Osimertinib Resistance: Molecular Mechanisms and Emerging Treatment Options

Georgia Gomatou  1 Nikolaos Syrigos  1 Elias Kotteas  1
Affiliations
Review

Osimertinib Resistance: Molecular Mechanisms and Emerging Treatment Options

Georgia Gomatou et al. Cancers (Basel). .

Abstract

The development of tyrosine kinase inhibitors (TKIs) targeting the mutant epidermal growth factor receptor (EGFR) protein initiated the success story of targeted therapies in non-small-cell lung cancer (NSCLC). Osimertinib, a third-generation EGFR-TKI, is currently indicated as first-line therapy in patients with NSCLC with sensitizing EGFR mutations, as second-line therapy in patients who present the resistance-associated mutation T790M after treatment with previous EGFR-TKIs, and as adjuvant therapy for patients with early stage resected NSCLC, harboring EGFR mutations.
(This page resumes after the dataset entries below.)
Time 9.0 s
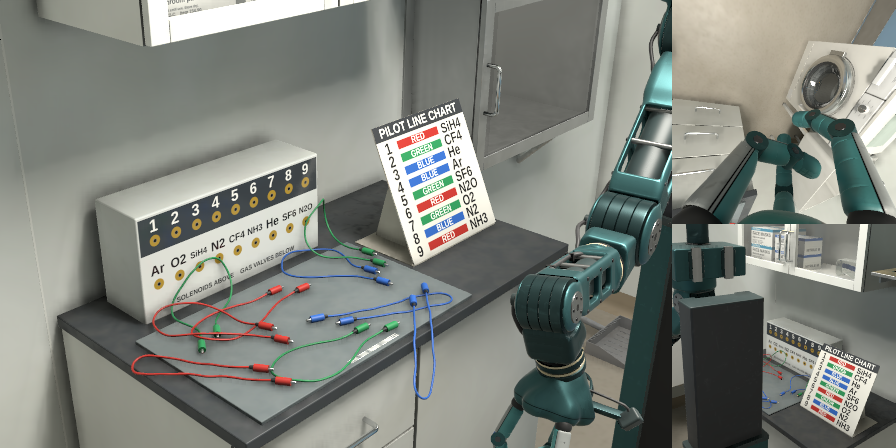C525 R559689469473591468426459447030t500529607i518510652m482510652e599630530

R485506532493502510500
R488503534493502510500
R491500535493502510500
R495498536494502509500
Despite durable responses in patients with advanced NSCLC, resistance to osimertinib, similar to other targeted therapies, inevitably develops. Understanding the mechanisms of resistance, including both EGFR-dependent and -independent molecular pathways, as well as their therapeutic potential, represents an unmet need in thoracic oncology. Interestingly, differential resistance mechanisms develop when osimertinib is administered in a first-line versus second-line setting, indicating the importance of selection pressure and clonal evolution of tumor cells. Standard therapeutic approaches after progression to osimertinib include other targeted therapies, when a targetable genetic alteration is detected, and cytotoxic chemotherapy with or without antiangiogenic and immunotherapeutic agents. Deciphering the when and how to use immunotherapeutic agents in EGFR-positive NSCLC is a current challenge in clinical lung cancer research. Emerging treatment options after progression to osimertinib involve combinations of different therapeutic approaches and novel EGFR-TKI inhibitors. Research should also be focused on the standardization of liquid biopsies in order to facilitate the monitoring of molecular alterations after progression to osimertinib.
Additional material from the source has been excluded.